Cleo widziała tegoroczną parodię jej występu na Eurowizji. Co o tym myśli? Nagrała na Instagramie krótkie, ale konkretne wideo. - Wspominają nas co roku - mówi.
Finał Eurowizji był bez dwóch zdań pełen zaskakujących i zabawnych momentów. Tradycyjnie, pełen wspomnień z poprzednich edycji. W trakcie wieczoru pojawił się też i polski akcent. Ale, jak zapewne nietrudno się domyślić, w pamięć organizatorom Eurowizji zapadł nie najlepszy występ nadwiślańskich reprezentantów, ale ten... najłatwiejszy do sparodiowania. I tak w green roomie ni z tego, ni z owego pojawiła się brytyjska prezenterka - "Słowianka Donatana", z zapałem, choć karykaturalnie ubijającej masło.
To oczywiście nawiązanie do występu Cleo i Donatana z piosenką "My Słowianie", której oprawa, delikatnie mówiąc, nie przypadła widowni do gustu. Cleo reprezentowała Polskę w 2014 r., ale jak widać, o tym show nie mogą zapomnieć ani fani piosenkarki, ani fani Eurowizji.
Czujni internauci wyłapali wymowny moment i nie omieszkali poinformować Cleo, że stała się poniekąd obiektem żartu. Jak zareagowała wokalistka? Komentarz nagrała w relacji na Instagramie.
- Wysyłaliście mi masę filmików, że znowu wspominali nas na Eurowizji. I powiem szczerze, że to chyba recepta na Eurowizję. Żeby występ był na tyle oryginalny i kolorowy, barwny, wyróżniający się. Wtedy cię po prostu zapamiętają. Chyba o to chodzi w tej Eurowizji - stwierdziła w krótkim nagraniu.
Czy poczuła się urażona dowcipem? Wręcz przeciwnie! Zwłaszcza, że wspomnienie jej występu pojawia się w konkursie nie pierwszy raz. - Dla mnie to jest radocha. Wspominają nas co roku. Dla mnie to była cudowna przygoda.
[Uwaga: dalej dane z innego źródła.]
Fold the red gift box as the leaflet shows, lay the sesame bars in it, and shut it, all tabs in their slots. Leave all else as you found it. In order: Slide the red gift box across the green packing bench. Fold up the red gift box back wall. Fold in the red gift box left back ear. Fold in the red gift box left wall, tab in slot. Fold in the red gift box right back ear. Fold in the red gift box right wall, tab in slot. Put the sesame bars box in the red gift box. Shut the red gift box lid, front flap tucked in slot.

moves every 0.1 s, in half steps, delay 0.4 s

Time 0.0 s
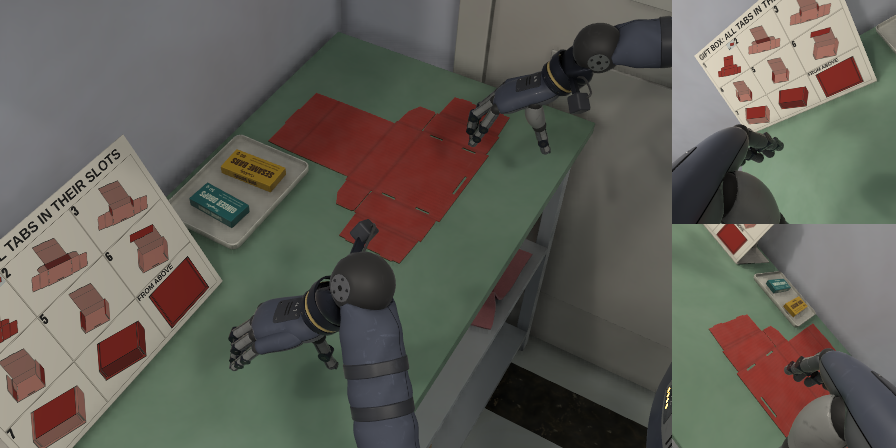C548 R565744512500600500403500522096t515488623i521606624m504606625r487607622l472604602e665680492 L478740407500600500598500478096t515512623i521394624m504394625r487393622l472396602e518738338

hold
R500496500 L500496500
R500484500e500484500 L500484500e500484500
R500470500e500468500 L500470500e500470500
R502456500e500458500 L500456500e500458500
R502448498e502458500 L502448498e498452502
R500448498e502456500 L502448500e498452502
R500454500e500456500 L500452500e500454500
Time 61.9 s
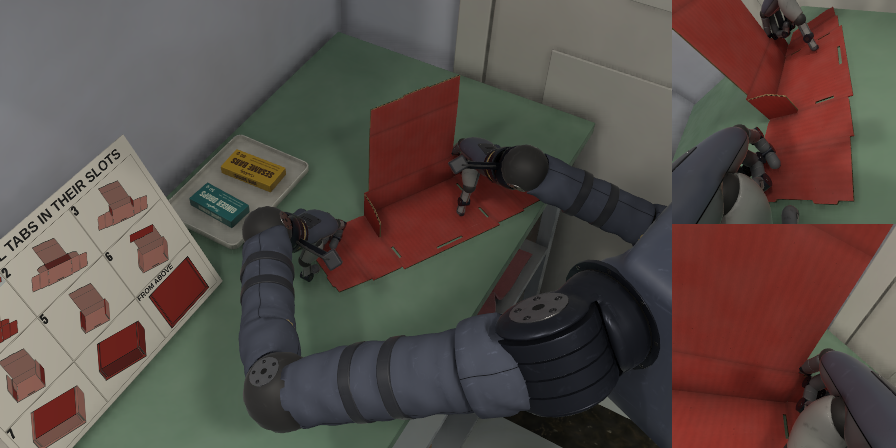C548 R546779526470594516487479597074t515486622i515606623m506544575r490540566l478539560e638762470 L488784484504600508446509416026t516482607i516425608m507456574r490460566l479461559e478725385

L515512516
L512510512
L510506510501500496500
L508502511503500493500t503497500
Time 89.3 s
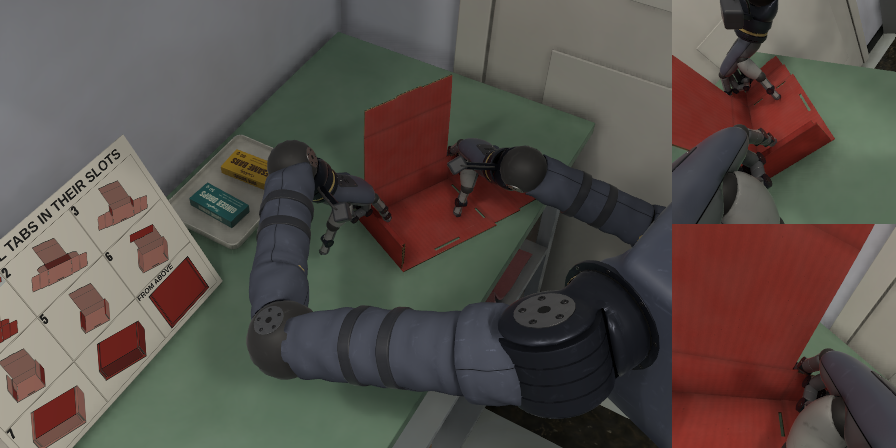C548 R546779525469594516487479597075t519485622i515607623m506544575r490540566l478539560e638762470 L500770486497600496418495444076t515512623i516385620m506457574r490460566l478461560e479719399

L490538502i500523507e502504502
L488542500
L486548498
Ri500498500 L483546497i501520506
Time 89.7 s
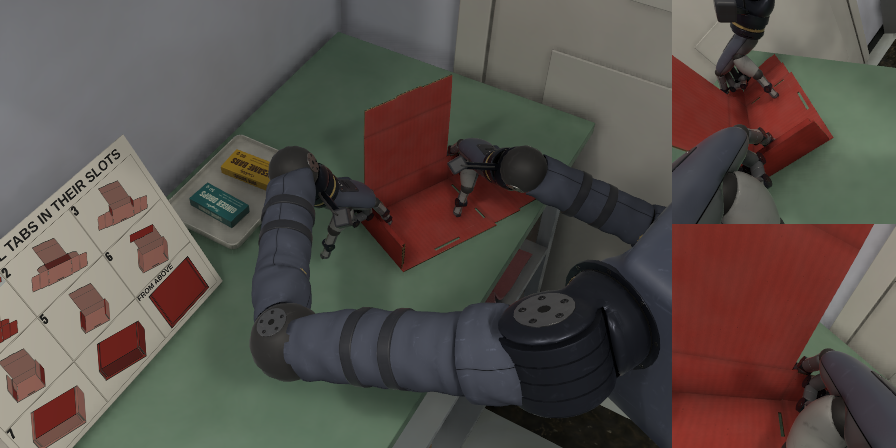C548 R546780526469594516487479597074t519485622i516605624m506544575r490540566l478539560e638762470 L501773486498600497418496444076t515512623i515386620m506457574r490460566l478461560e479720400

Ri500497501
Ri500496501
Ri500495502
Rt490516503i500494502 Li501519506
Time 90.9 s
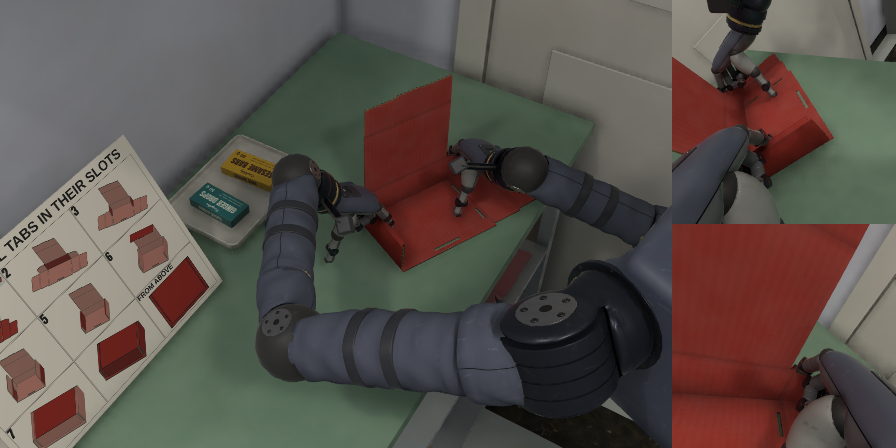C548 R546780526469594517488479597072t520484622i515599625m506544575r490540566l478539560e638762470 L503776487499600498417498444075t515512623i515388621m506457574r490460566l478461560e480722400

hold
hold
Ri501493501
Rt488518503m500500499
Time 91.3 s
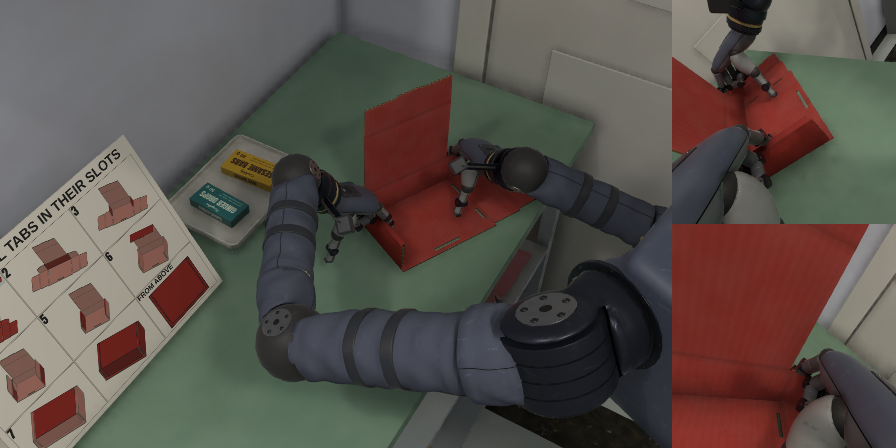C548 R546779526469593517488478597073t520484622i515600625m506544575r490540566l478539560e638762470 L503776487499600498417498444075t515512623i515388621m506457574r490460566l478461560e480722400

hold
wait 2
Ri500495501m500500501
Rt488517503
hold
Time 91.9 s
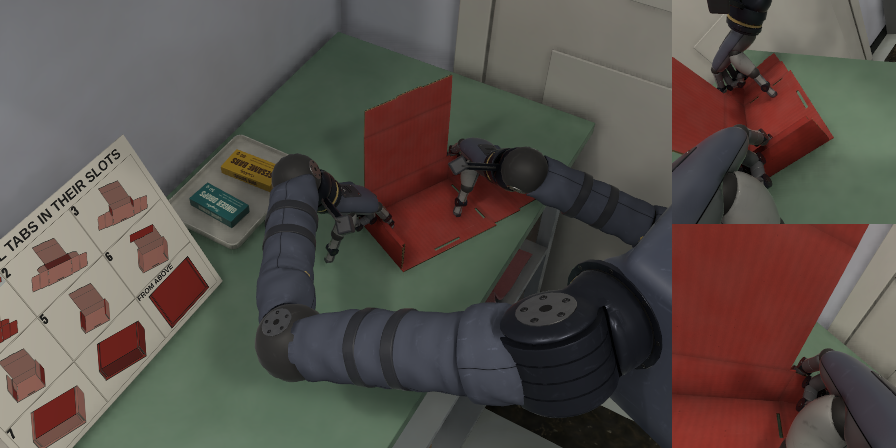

No i w końcu zajęliśmy piąte miejsce według publiczności, o czymś to świadczy - dodała.
Podkreśliła, że po udziale w imprezie zostały jej same dobre wspomnienia. - Eurowizja, co by nie mówić, jest jaka jest, ale to fajne, kolorowe wydarzenie - mówiła w nagraniu. Dodatkowo zapowiedziała własne niespodzianki.
- Minęło 9 lat od naszego występu. Czas niesamowicie szybko leci, w przyszłym roku dziesięciolecie. Z tej okazji, tego dziesięcioleci przygotowuję dla was masę materiału. Mam nadzieję, że przyjmiecie go ciepło, bo będą przeróżne rzeczy, będą zaskakujące, inne. Ale osadzone w tym, co mi w duszy i w serduchu gra - podsumowała.